Does it tell you the reason for it being down?
sinfo -R
I have seen where a node comes up, but the amount of memory slurmd sees
is a little less than what was configured in slurm.conf.
You should always set aside some of the memory when defining it in
slurm.conf so you have memory for the operating system and so things
don't choke if it comes up a bit lower because some driver took more
memory when it loaded.
Brian Andrus
On 5/19/2021 9:15 PM, Herc Silverstein wrote:
Hi,
We have a cluster (in Google gcp) which has a few partitions set up to
auto-scale, but one partition is set up to not autoscale.
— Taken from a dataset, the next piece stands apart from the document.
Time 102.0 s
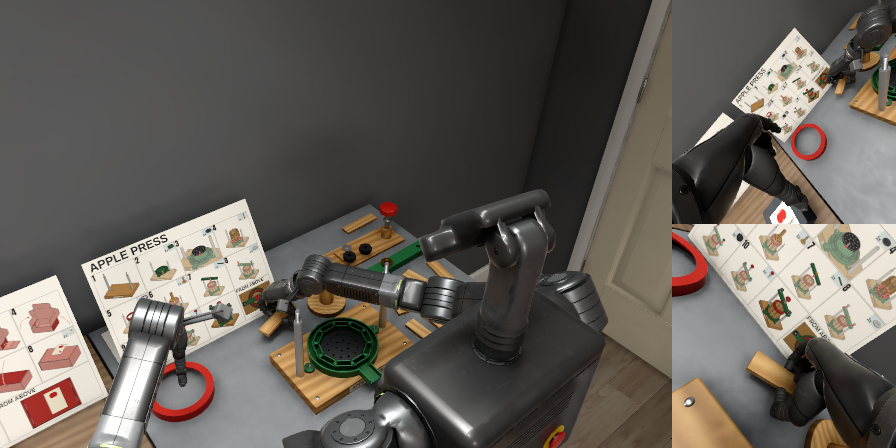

The desired
state is for all of the nodes in this non-autoscaled partition
(SuspendExcParts=gpu-t4-4x-ondemand) to continue running
uninterrupted. However, we are finding that nodes periodically end up
in the down* state and that we cannot get them back into a usable
state. This is using slurm 19.05.7
We have a script that runs periodically and checks the state of the
nodes and takes action based on the state. If the node is in a down
state, then it gets terminated and if successfully terminated its
state is set to power_down. There is a short 1 second pause and then
for those nodes that are in the POWERING_DOWN and not drained state
they are set to RESUME.
Sometimes after we start up the node and it's running slurmd we cannot
get some of these nodes back into a usable slurm state even after
manually fiddling with its state. It seems to go between idle* and
down*. But the node is there and we can log into it.
Does anyone have an idea of what might be going on? And what we can
do to get these nodes back into a usable (I guess "idle") state?
Thanks,
Herc